I came across another way to approach this, https://github.com/umlaeute/v4l2loopback, but I haven't done any experiments with it so far.

That takes care of the input.

You can ask FFmpeg to transcode the input into an MPEG-TS stream by specifying a format of "mpegts" for the output. That's pretty simple, though it ignores audio, which I'll come back to. Where should that output go? It's easy to capture it in a file, but for streaming purposes we need to get it onto a network somehow. In ancient times, the FFmpeg project had a tool called FFserver which was a streaming server, but it's been gone for a while. You can give an HTTP URL as the FFmpeg output, but only if something is listening at that location to receive the stream. If you want the output destination to listen for streaming requests, you have to give command line option "-listen 1" (single client) or "listen 2" (multi clients) before the output URL. I haven't tracked down the precise difference between single and multi clients, though I have an idea.

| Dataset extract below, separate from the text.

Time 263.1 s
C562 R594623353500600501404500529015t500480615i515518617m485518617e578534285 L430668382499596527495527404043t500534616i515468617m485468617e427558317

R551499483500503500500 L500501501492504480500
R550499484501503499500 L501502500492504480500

I only found out about the "listen" option when I saw it mentioned in a forum response. Though it is listed in the FFMpeg full help, I haven't been able to find any official documentation for it. It's probably in there somewhere. On at least one of the environments where I was experimenting with FFmpeg, the "listen" option wasn't recognized. I thought maybe it was deprecated, so I gave up on it as a possible part of a solution. I have just checked, and it's still part of the libavformat source code, so maybe it was some build-time decision for the environment where it didn't work for me. Or maybe I just made a mistake of some kind in that particular experiment.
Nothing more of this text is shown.